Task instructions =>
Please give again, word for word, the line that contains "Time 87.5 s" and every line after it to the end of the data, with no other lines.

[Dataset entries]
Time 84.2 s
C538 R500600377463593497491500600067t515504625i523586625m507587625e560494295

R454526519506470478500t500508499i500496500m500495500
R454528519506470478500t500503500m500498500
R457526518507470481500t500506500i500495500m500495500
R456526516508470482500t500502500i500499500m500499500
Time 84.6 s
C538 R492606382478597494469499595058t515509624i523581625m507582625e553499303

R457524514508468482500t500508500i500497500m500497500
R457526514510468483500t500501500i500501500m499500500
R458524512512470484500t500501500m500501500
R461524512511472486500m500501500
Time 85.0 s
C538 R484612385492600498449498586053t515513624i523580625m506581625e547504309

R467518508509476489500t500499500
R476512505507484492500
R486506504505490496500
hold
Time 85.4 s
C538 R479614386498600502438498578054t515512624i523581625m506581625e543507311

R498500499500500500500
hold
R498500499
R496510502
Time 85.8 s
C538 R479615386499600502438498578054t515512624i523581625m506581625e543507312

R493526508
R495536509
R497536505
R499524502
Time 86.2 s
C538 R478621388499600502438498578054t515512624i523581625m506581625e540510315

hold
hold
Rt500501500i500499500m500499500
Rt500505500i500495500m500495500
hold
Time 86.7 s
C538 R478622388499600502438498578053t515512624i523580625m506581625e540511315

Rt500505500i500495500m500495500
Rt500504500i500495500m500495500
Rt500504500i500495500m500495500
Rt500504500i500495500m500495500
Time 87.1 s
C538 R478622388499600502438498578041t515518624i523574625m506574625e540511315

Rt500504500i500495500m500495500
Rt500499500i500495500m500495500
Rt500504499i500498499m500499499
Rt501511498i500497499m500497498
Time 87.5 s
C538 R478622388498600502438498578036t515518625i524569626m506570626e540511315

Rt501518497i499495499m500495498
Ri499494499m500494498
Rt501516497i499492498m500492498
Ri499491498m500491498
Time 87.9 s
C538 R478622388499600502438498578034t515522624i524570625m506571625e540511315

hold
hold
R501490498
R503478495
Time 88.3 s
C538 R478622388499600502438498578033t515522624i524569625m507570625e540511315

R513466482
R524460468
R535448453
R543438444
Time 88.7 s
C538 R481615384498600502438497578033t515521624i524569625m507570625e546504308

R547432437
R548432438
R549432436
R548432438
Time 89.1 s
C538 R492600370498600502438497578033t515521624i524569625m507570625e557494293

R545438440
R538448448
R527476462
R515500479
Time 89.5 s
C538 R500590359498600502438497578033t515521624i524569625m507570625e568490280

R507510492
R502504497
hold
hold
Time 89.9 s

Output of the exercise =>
Time 87.5 s
C538 R478622388498600502438498578036t515518625i524569626m506570626e540511315

Rt501518497i499495499m500495498
Ri499494499m500494498
Rt501516497i499492498m500492498
Ri499491498m500491498
Time 87.9 s
C538 R478622388499600502438498578034t515522624i524570625m506571625e540511315

hold
hold
R501490498
R503478495
Time 88.3 s
C538 R478622388499600502438498578033t515522624i524569625m507570625e540511315

R513466482
R524460468
R535448453
R543438444
Time 88.7 s
C538 R481615384498600502438497578033t515521624i524569625m507570625e546504308

R547432437
R548432438
R549432436
R548432438
Time 89.1 s
C538 R492600370498600502438497578033t515521624i524569625m507570625e557494293

R545438440
R538448448
R527476462
R515500479
Time 89.5 s
C538 R500590359498600502438497578033t515521624i524569625m507570625e568490280

R507510492
R502504497
hold
hold
Time 89.9 s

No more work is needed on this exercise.